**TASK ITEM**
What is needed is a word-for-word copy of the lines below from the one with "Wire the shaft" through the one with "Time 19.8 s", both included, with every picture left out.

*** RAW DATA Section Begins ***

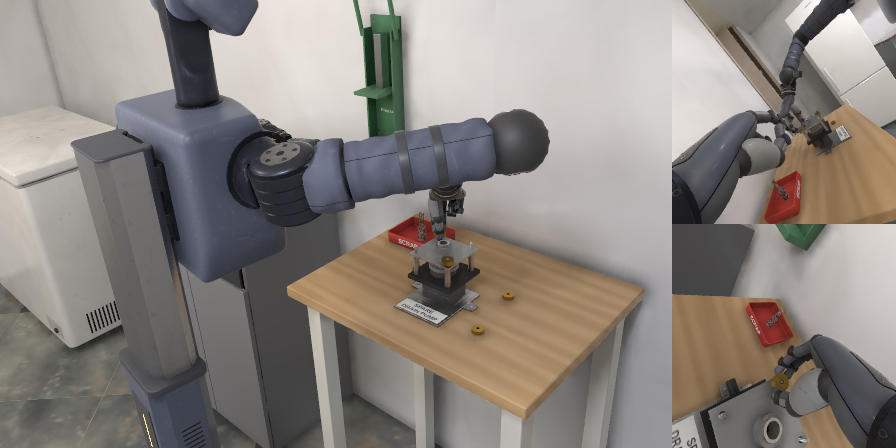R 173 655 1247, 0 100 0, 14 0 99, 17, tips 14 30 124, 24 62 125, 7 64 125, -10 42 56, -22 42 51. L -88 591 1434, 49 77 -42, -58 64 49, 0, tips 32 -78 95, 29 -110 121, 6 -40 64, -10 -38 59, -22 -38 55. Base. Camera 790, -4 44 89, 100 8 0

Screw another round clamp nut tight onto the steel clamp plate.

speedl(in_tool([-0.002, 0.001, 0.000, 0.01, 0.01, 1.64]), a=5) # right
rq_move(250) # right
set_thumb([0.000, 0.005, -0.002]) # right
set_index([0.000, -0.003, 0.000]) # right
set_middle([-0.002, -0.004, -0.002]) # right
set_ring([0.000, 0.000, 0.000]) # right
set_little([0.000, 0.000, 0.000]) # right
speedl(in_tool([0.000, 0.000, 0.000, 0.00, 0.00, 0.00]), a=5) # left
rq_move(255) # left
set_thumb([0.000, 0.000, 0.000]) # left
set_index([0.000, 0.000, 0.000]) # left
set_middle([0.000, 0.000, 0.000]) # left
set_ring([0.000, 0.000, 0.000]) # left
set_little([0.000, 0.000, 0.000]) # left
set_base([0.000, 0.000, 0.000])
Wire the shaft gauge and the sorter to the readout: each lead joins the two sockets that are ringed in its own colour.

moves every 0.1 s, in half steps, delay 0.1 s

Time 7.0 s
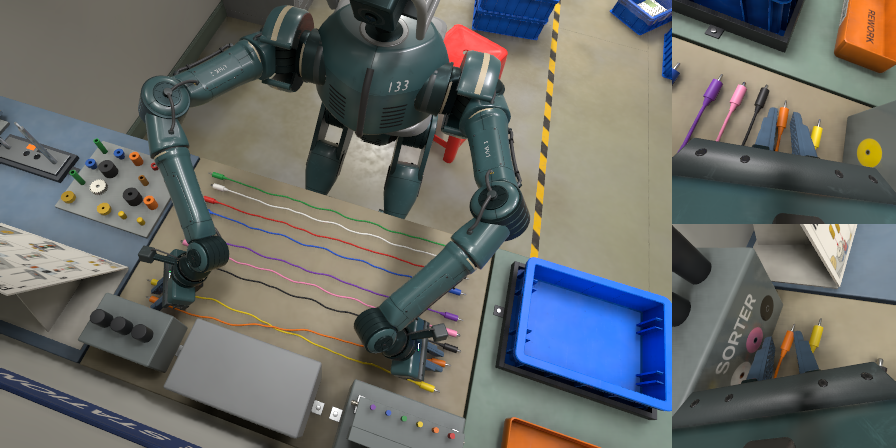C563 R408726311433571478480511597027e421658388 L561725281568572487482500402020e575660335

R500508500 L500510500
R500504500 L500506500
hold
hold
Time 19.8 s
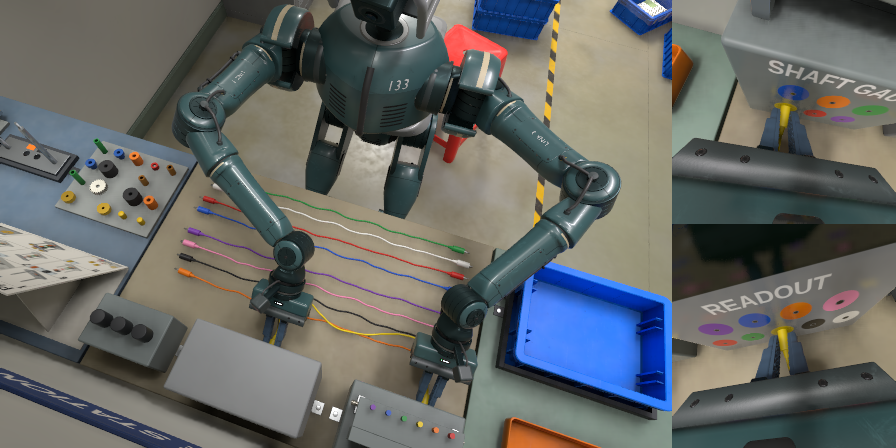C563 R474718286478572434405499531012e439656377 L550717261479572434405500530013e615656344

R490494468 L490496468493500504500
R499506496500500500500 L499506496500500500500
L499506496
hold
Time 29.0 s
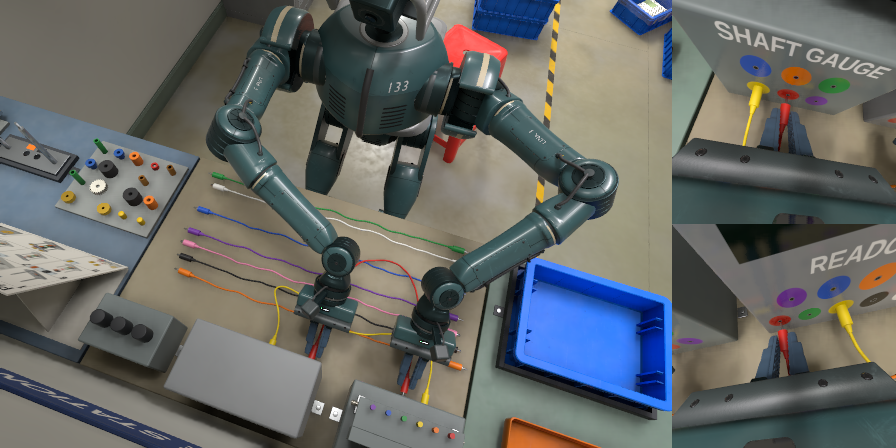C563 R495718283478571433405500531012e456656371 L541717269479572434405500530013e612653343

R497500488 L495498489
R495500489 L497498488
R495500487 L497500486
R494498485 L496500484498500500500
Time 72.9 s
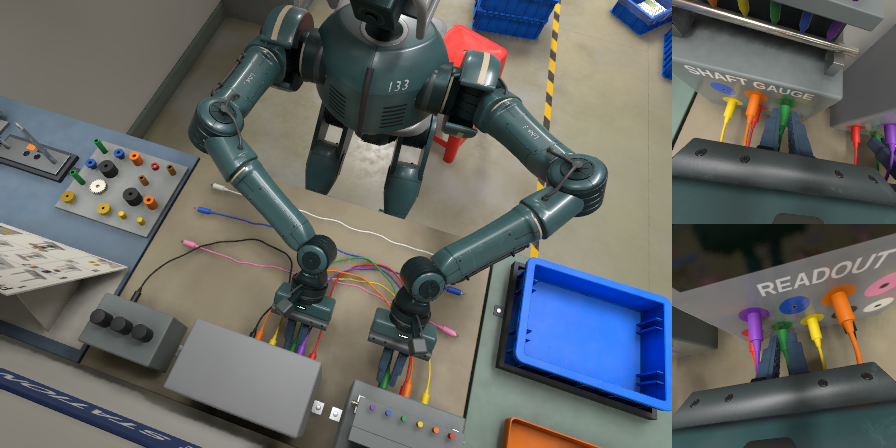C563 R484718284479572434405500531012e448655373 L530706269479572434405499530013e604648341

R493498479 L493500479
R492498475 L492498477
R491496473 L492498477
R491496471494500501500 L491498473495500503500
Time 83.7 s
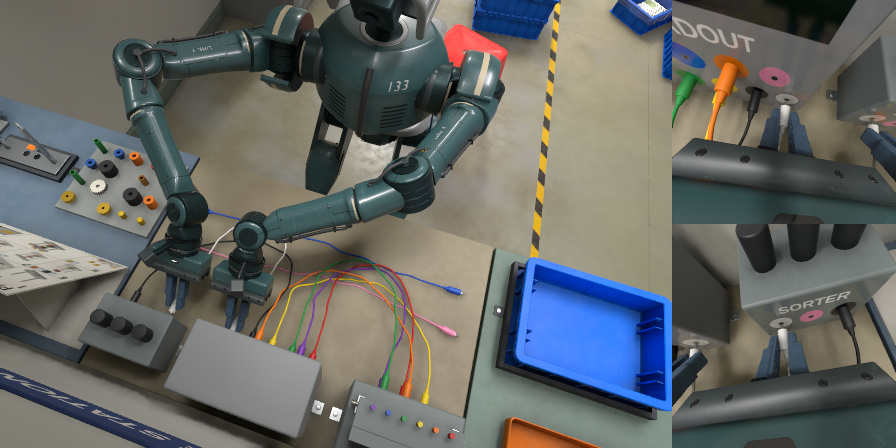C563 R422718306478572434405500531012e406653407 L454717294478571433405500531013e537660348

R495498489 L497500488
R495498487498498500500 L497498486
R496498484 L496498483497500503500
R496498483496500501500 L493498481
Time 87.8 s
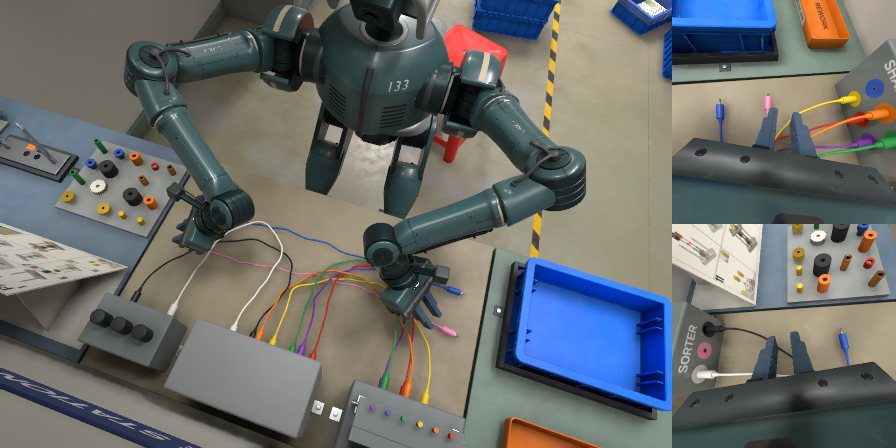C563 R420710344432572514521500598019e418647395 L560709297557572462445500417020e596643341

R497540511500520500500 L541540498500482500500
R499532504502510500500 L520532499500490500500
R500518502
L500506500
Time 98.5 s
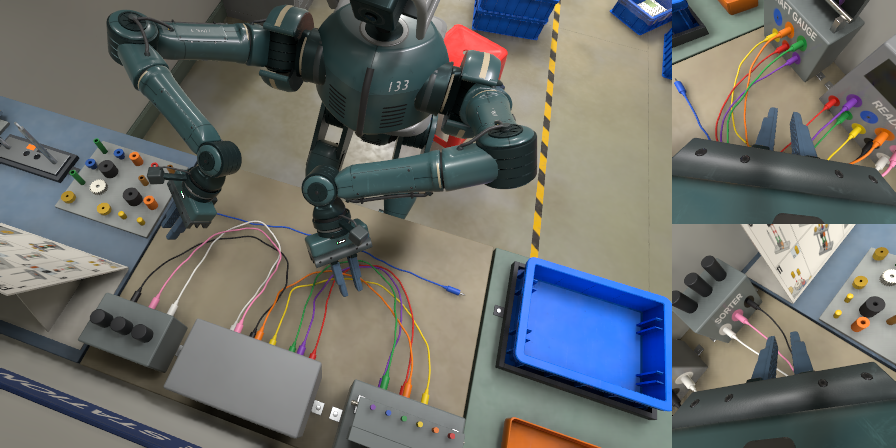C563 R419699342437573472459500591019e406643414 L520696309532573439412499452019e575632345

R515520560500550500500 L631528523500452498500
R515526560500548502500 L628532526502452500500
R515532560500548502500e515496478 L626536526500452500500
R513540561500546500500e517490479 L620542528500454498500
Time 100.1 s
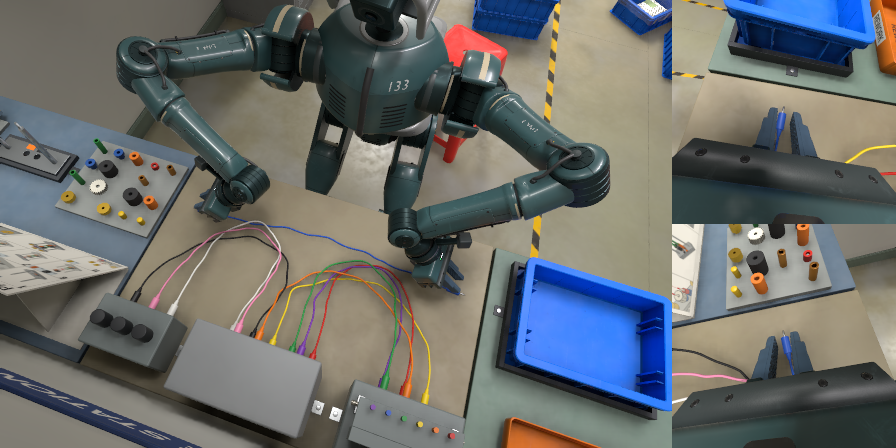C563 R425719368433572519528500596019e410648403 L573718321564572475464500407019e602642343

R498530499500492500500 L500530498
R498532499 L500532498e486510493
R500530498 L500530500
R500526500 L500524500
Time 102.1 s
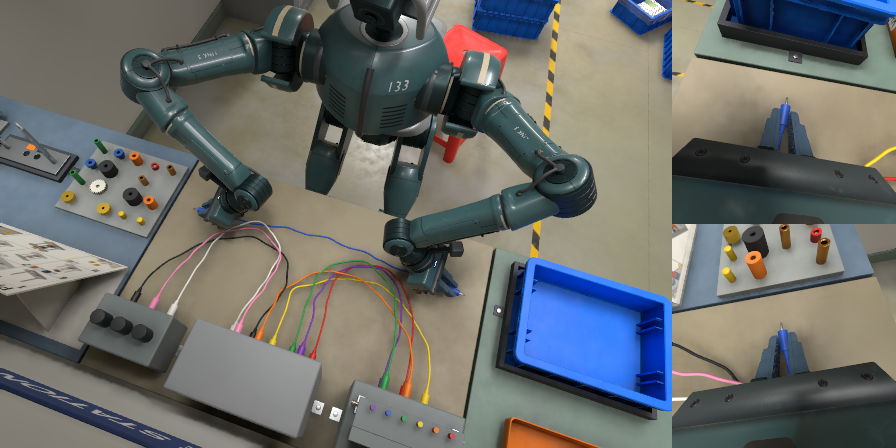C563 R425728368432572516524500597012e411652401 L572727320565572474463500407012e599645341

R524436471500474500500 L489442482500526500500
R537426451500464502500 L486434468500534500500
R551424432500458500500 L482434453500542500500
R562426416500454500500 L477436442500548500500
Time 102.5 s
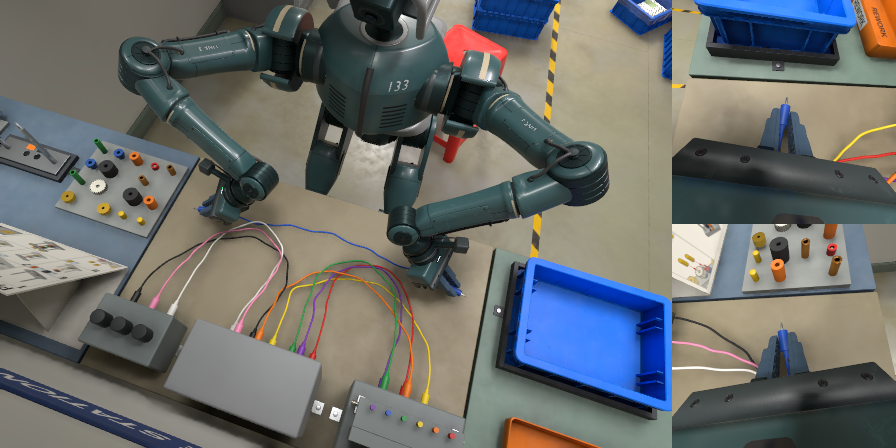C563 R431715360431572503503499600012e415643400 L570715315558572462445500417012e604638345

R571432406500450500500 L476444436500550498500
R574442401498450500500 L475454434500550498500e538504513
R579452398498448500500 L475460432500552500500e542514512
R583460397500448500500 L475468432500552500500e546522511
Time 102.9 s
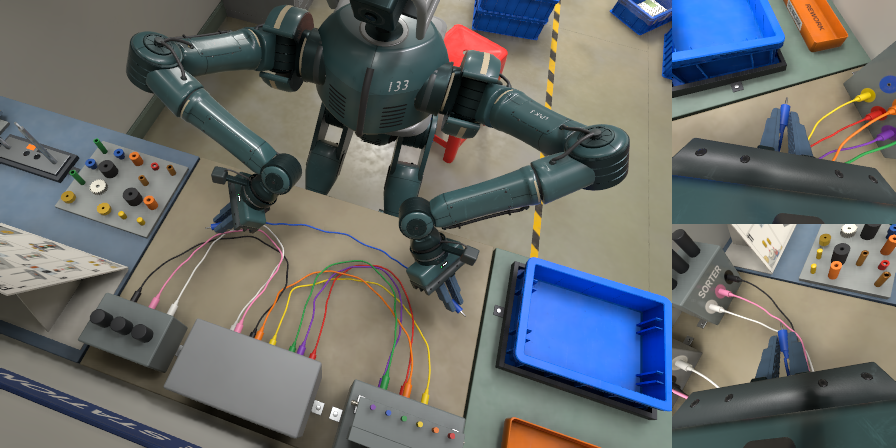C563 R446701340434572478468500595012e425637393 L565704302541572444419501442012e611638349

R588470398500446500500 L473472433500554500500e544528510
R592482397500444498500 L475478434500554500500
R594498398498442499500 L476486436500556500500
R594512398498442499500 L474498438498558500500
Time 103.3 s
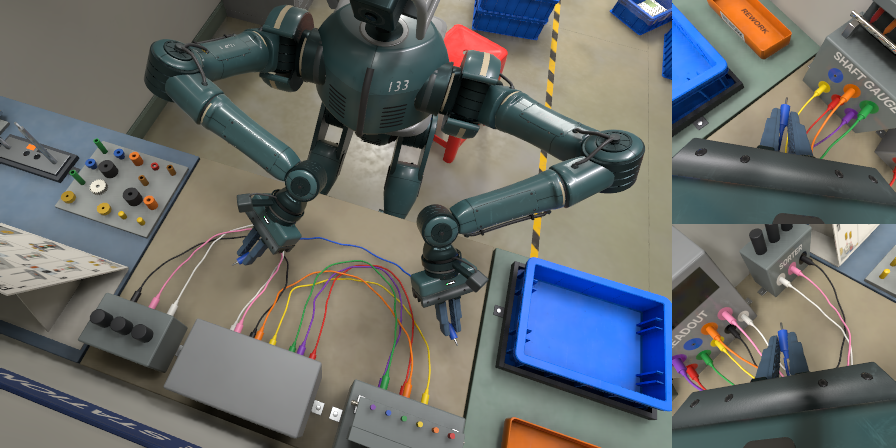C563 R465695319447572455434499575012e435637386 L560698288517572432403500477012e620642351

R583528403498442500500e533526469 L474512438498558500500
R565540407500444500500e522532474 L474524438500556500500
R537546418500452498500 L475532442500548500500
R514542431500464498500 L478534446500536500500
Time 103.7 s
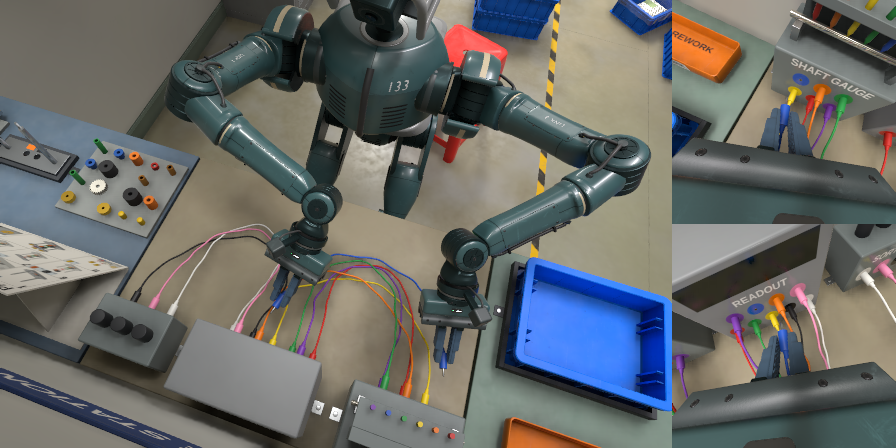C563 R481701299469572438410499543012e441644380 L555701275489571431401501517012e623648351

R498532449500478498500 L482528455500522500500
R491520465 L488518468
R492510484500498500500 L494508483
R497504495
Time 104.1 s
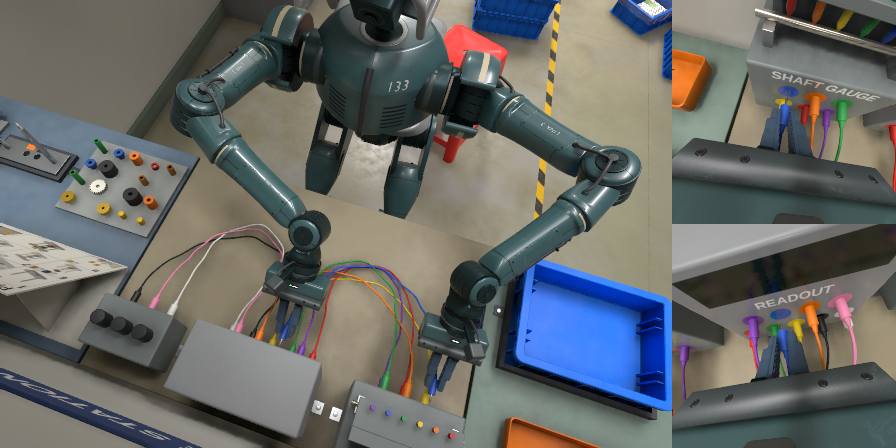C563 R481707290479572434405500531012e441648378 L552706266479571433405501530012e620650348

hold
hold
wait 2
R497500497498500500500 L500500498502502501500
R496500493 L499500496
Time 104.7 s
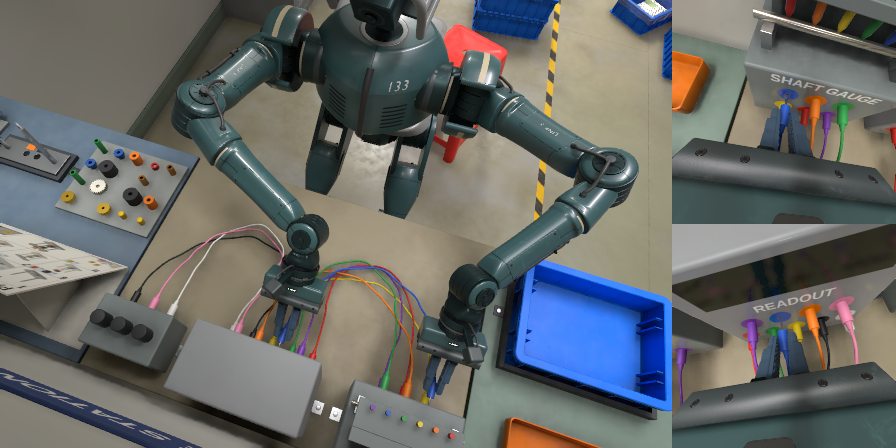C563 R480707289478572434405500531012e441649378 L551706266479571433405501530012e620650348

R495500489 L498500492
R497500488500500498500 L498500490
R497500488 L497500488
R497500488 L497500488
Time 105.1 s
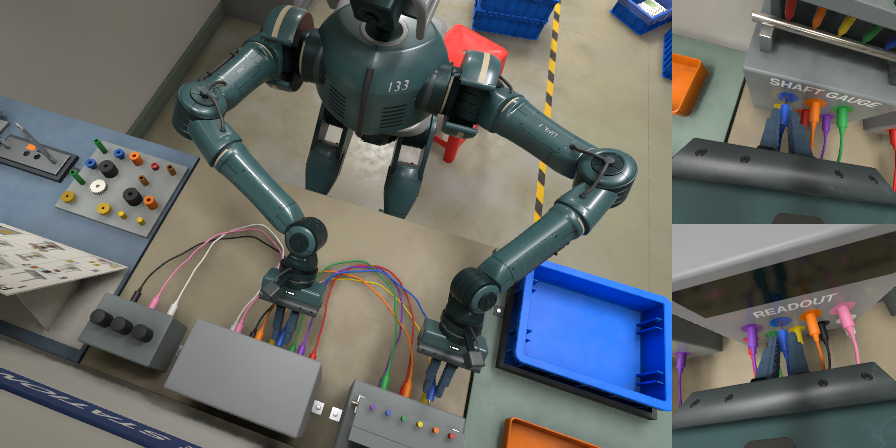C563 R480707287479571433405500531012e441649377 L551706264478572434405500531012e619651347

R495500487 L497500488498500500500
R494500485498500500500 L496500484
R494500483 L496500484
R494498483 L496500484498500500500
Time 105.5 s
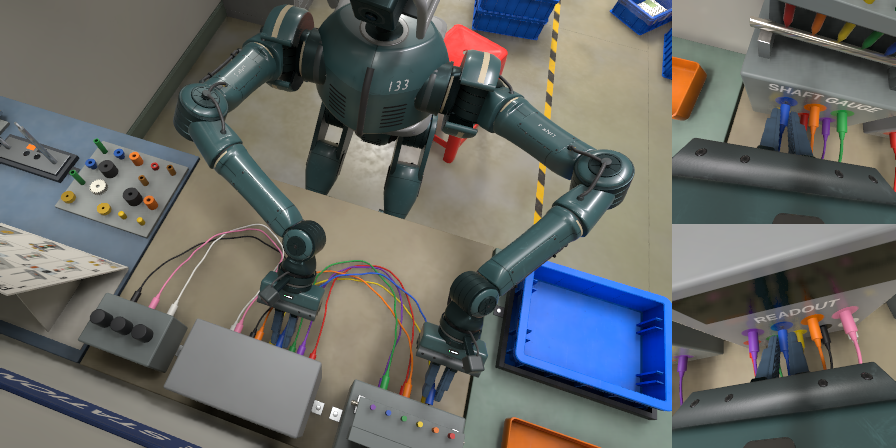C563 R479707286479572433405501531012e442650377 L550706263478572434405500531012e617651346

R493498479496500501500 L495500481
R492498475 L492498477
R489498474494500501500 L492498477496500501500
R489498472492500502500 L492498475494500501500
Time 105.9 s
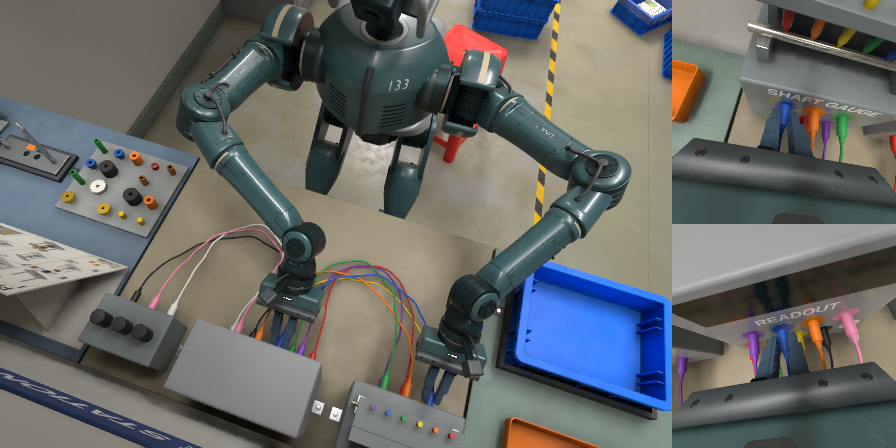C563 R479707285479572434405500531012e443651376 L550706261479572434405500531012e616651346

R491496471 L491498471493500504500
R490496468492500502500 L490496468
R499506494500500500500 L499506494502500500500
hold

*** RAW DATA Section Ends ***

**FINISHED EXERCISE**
Wire the shaft gauge and the sorter to the readout: each lead joins the two sockets that are ringed in its own colour.

moves every 0.1 s, in half steps, delay 0.1 s

Time 7.0 s
C563 R408726311433571478480511597027e421658388 L561725281568572487482500402020e575660335

R500508500 L500510500
R500504500 L500506500
hold
hold
Time 19.8 s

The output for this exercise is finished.